Lost Gods & Living Vortices

Athas breeds god-killers. I’ll explain:

‘Dragon Kings’’ explanation of how the Sorcerer Kings were capable of granting their templars’ spells [i.e. the living vortices] always intrigued me as a kid. The idea of entities, external to the reality of the prime material yet connected to the prime via the Inner Planes and anchored to the SKs…I found the implied metaphysics fascinating.

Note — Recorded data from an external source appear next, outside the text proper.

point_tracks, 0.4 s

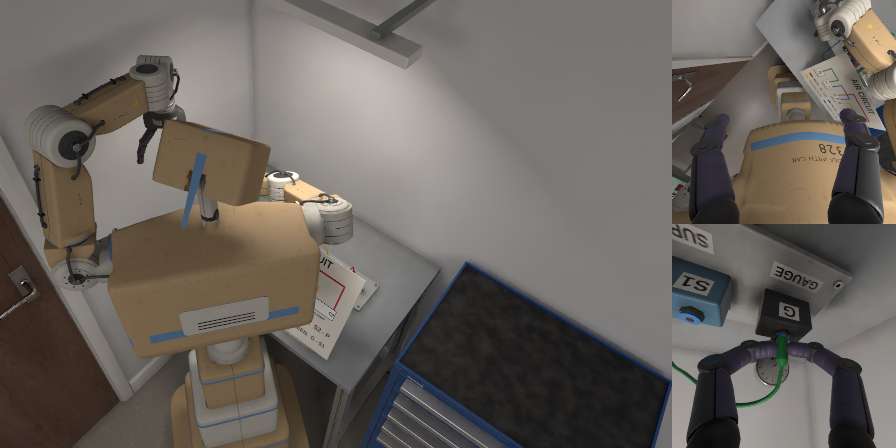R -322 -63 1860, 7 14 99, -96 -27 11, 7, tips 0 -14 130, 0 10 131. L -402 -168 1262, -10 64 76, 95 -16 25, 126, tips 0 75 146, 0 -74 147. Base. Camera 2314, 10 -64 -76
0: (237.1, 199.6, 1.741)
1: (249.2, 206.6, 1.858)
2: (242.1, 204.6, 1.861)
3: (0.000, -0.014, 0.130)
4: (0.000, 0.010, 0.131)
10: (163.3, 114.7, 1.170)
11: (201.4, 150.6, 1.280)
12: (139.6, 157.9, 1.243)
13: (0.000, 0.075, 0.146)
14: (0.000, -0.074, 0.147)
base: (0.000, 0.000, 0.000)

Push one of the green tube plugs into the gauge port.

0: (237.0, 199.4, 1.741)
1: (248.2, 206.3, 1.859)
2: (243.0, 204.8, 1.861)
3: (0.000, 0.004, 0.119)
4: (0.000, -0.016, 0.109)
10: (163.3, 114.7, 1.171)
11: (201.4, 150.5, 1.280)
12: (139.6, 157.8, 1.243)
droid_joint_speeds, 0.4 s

Knowing that this connection was beyond the understanding or knowledge of the SKs at the time - that they were unique and siphoning the essence of these extraplanar entities by simply being - was another indication of how different Dark Sun’s approach to sorcery was in relation to standard D&D. Magic, defiling magic at least, had a corrupting, parasitic, influence on everything it touched…or that touched it.

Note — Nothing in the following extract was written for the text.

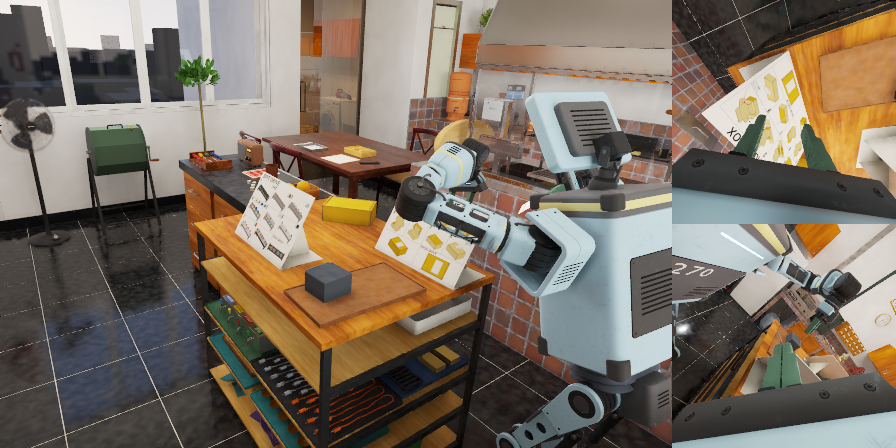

This led to a few ideas concerning gods on Athas and the nature of the crystal sphere. We know, from the ‘Prism Pentad’, that the guardian spirits in the Crimson Shrine underneath Tyr worshipped a god from the Green Age and that their faith in that power kept the candles burning in the shrine. Knowing that gods are an irrefutable fact beyond Athas it’s not unreasonable to posit that gods are aware of Athas and may have interacted with the world in the past…so the possibilities are: gods never interacted with or had an impact on Athas; apotheosis, of a kind, existed via ascended elemental priests; or true gods were present, and for some reason, left, faded and/or died.

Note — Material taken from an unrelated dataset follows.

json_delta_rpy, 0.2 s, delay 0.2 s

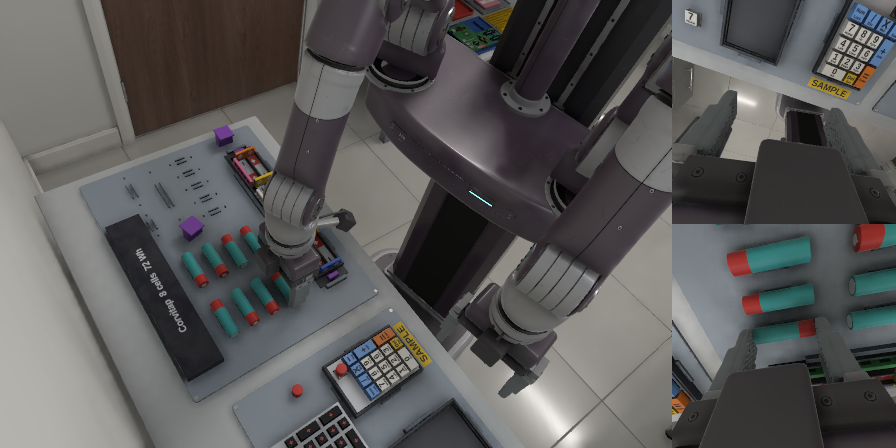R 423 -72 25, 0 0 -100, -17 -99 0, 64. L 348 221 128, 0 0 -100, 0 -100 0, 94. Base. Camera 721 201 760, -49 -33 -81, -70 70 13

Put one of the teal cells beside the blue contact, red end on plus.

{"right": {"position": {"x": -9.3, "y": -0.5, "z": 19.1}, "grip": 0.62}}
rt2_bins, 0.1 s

We know that Athasians, in general, are tougher, more deadly than their counterparts on other prime worlds. We also know from a few Planescape products that denizens of the lower planes admire and respect Athas’ defilers in particular for their sheer destructive power…simply through the act of preparing to cast a spell a defiler can corrupt and/or kill every living thing around them.

So, the point of this little thought experiment, the reason Athas is ‘locked off’ from the other planes, it’s divine conduits severed, is because it is a world capable of creating god-killers. Simply put, the other planes are afraid of Athasians.

Arcane magic-users native to Athas draw on life energy for power; at low levels, basic plant life; as they advance they can draw from more complex organisms. The most powerful PC in one of my campaigns became a plane-walking Defiler/Psionicist…23rd level…before he met his end. Imagine the havoc a mature Athasian dragon could wreak on the Outer Planes, places and beings suffused with rarified forms of magical life energy. Could a dragon drain an aasimon…or a pit fiend to fuel a ritual? What’s the upper limit?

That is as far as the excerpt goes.